Hello dear people who read my blog and welcome back to another bookish discussion! In case you haven't noticed yet, there's now a page (link below the header) where there's a link list to all the discussions I've done in the past. You know, if you want to browse.
Anyway, today I'd like to talk about this weird sort of nervousness or trepidation that is sometimes part of cracking open that next book. Or settling on the book. Taking the leap. Bracing yourself to fall into a new story, a new life, a new world.
I don't get this nervousness with every book. Sometimes I just feel like reading it, crack it open, am sucked in immediately and feel comfortable. Other times, I'm almost a bit afraid. What if I don't like it? What if I'm left trying to swim in the deep end because I'm thrown into a strange world where I don't know the rules yet? What if I don't like this book? If it's a review book, will not liking it make me feel guilty?
With series, I tend to get it more often. I read the first book and I immediately want need must have the sequel. A year later, it's out. Maybe I buy it immediately. Maybe not. Even if I buy it, it might end up on my shelf for a few weeks, never mind how much I had to have it right this instant. What if it's not as great as the first/last book? What if I've built up the first book in my head and it wasn't all that awesome? What if I don't remember what happened at the end because I've read a few dozen or even a hundred other books since? What if I don't remember the freaking characters' names and who's who? That's why I often re-read the second half of the previous book before going into the next one.

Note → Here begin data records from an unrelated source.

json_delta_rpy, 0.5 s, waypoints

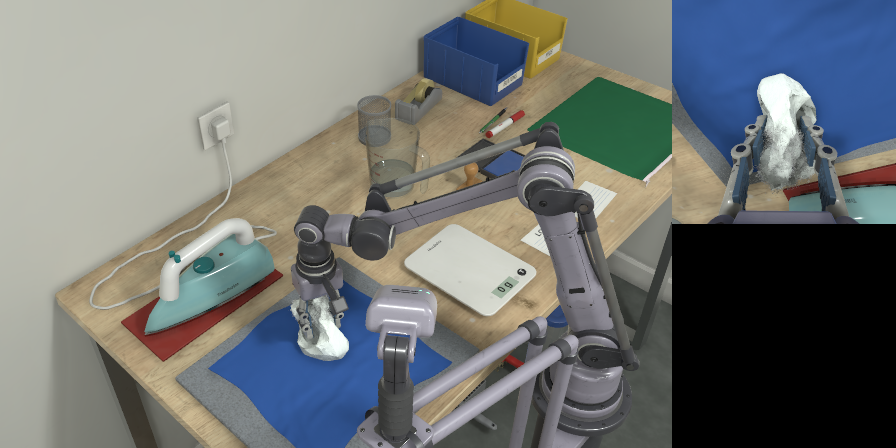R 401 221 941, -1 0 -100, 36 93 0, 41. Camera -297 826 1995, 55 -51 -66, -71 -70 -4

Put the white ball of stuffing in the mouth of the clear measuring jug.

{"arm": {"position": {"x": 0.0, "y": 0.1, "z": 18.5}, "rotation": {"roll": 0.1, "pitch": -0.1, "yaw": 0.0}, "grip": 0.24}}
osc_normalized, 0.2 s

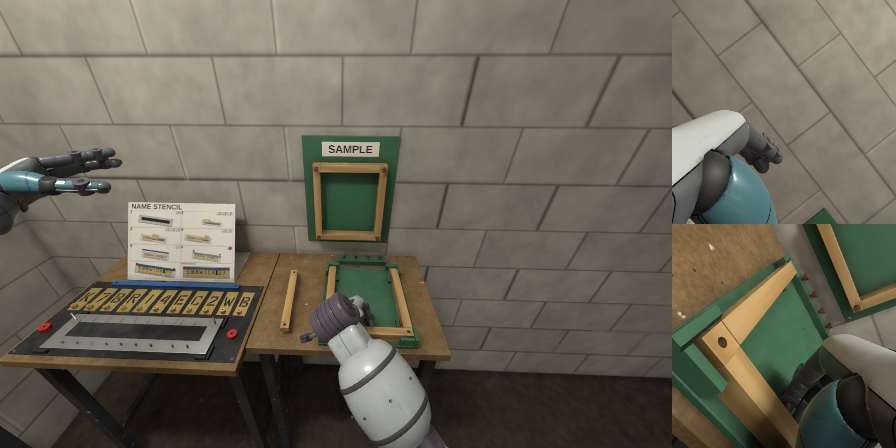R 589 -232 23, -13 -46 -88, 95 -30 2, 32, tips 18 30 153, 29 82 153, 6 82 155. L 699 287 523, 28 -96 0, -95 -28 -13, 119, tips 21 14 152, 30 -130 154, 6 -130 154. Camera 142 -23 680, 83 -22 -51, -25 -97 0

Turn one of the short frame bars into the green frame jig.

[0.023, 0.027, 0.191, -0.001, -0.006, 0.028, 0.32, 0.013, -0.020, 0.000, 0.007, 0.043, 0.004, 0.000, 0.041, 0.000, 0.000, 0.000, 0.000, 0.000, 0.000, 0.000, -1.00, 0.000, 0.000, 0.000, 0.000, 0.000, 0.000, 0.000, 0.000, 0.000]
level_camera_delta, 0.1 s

There are also times when I feel like my own contrary nature is keeping me from a book. Let me explain: sometimes I push away / put off a book or don't listen to a band even though I half-know that I will love it. It's like denial of a desire, or me wanting to punish myself for some reason by not giving myself something I'll enjoy. I might pass it a dozen times in the book store and want to buy it, be drawn to it... but for some reason I always end up getting a different one.

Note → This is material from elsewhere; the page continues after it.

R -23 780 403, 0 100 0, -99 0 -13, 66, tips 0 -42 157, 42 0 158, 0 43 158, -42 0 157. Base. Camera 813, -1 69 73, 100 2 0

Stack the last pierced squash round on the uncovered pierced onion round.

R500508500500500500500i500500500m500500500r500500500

Two examples? I was so sure that I'd never read Mara Dyer or Shatter Me. They were two of my favorite books in 2013 when I finally caved in and read them, about 2 years later. Why am I doing this? Does anyone else have that problem? It's like I'm afraid of the profound effect a good book can have on me.

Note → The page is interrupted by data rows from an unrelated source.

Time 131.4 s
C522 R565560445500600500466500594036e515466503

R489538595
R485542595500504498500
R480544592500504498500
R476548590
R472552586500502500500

Despite all that though, NOT having a book I'm reading immediately after finishing the last one makes me even more nervous! The next day at the latest, I have to start a new one.
What about you? Do you ever get this book-nervousness thing? Any ideas why? Has it something to do with specific books? What do you do about/against it? Or am I just a bit cray-cray?
P.S.: I'm visiting a friend in Belgium at the moment (this post is pre-scheduled), so I probably won't get around to answering comments until Monday.